The major reactive event is clearly kinetic in nature and requires the hapten to access and react with the cell surface molecules during its brief residence in the viable epidermis. Should it bind in the stratum corneum (too reactive) or pass into the dermis as reactive (code = 1) or non-reactive (code = 0) when combined with mechanistic factors describing transport and binding, classify allergens and non-allergens about as well as clinical testing.
Our lab has developed two successful models, one of which is published, and these have been applied through several publications to drugs, pesticides and other models to describe the intensity of ACD (1-4, non, weak, moderate, strong). This has only been partially successful and the problem appears to be our use of dichotomous substructure descriptors which have only 0 and 1 values.
Recently, I discovered that quinone haptens could be modeled relatively by simulating the protein-hapten reaction with simple nucleophiles (MeO-, MeS-). The reactants and first intermediate (adduct) were modeled by the semi-empirical program, AM1. The heat of reaction is derived from the difference between computed reactant and product heats of formation. The values are large and well-spread, allowing a simple ranking of each quinone in reactivity by the exotherm of the model reaciton. In addition, I was able to generate correlations with electronic sigma values that permit the prediction of structures beyond the study set. This work was presented last summer at the Gordon Conference on QSAR.

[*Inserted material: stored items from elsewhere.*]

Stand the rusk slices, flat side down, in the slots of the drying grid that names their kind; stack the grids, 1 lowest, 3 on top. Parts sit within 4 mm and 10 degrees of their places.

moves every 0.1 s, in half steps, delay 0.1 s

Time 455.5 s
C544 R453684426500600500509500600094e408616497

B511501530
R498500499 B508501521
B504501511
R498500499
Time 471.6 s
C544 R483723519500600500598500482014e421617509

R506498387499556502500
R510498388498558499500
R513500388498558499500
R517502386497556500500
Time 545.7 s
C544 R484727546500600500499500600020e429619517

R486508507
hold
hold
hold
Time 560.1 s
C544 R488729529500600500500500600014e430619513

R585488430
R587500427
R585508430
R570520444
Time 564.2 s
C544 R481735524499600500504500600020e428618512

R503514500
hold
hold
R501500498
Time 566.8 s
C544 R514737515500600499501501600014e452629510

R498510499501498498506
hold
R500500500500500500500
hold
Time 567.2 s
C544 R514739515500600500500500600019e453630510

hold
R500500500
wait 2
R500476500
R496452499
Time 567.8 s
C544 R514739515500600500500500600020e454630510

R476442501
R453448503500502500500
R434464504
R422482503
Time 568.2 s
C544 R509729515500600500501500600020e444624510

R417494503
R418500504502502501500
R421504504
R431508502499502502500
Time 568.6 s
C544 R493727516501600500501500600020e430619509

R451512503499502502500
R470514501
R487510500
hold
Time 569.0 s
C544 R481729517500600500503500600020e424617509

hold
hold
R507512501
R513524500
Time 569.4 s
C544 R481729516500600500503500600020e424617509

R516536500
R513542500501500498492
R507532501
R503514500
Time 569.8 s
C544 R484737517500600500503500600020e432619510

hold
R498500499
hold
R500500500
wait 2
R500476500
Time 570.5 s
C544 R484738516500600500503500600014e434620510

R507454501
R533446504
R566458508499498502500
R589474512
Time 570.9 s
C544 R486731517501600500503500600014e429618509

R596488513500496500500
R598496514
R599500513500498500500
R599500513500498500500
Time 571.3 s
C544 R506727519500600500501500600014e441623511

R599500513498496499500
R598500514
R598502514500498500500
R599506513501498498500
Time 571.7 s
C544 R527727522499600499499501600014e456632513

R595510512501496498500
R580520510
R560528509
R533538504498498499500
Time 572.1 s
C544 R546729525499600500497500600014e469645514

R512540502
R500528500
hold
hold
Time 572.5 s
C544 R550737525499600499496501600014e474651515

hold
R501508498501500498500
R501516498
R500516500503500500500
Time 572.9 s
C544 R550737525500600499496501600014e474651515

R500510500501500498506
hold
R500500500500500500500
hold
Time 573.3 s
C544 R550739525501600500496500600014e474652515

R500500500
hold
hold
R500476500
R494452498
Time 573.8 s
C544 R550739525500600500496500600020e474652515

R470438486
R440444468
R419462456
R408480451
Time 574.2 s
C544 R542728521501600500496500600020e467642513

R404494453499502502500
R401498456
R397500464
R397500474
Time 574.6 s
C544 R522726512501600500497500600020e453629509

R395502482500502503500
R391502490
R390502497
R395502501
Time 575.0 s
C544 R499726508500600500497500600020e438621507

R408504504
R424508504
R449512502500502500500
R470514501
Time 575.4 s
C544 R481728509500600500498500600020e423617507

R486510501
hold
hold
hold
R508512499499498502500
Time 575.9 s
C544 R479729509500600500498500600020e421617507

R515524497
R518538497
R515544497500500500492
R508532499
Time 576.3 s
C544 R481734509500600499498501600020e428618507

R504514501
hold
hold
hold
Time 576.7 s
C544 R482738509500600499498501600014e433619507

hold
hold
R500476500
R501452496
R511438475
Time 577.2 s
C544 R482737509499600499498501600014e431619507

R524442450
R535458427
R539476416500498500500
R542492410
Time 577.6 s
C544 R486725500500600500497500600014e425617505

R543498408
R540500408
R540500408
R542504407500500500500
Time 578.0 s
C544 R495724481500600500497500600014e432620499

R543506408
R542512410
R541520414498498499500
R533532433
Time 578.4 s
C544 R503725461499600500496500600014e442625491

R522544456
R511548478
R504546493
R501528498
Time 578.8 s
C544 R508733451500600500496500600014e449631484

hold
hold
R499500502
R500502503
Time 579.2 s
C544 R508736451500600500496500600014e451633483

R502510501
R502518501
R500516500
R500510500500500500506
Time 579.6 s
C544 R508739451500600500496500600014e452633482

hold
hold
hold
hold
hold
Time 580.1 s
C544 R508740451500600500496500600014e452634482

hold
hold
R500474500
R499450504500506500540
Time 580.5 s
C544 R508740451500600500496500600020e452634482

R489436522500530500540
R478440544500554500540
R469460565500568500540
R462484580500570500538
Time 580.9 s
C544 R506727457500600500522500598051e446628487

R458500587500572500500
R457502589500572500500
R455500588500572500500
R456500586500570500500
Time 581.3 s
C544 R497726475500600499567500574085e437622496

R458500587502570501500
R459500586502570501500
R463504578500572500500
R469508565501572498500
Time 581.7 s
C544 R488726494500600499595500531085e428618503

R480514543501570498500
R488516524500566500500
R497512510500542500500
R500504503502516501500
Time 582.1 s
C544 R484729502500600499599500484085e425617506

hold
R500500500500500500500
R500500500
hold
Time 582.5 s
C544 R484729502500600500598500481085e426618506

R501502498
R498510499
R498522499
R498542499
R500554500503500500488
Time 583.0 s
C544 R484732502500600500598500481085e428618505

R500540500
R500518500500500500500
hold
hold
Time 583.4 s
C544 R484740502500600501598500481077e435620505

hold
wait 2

There are approximately 40-50 different hapten substructures (ACD Alerts) that react with protein nucleophiles to form anionic intermediates. I propose to study each case by the same technique applied to the quinones with the purpose of developing a graded reactivity scale for each hapten structure. These relative values will represent a major step in converting qualitative concepts of haptenization into descriptors suitable for the study and prediction of graded responses.
Although some models have appeared in the literature in addition to our own, all are currently incapable of a graded response and animal testing remains the standard. The success of this proposal will not eliminate the animal test, but should go far in minimizing its routine use for non-commercial products.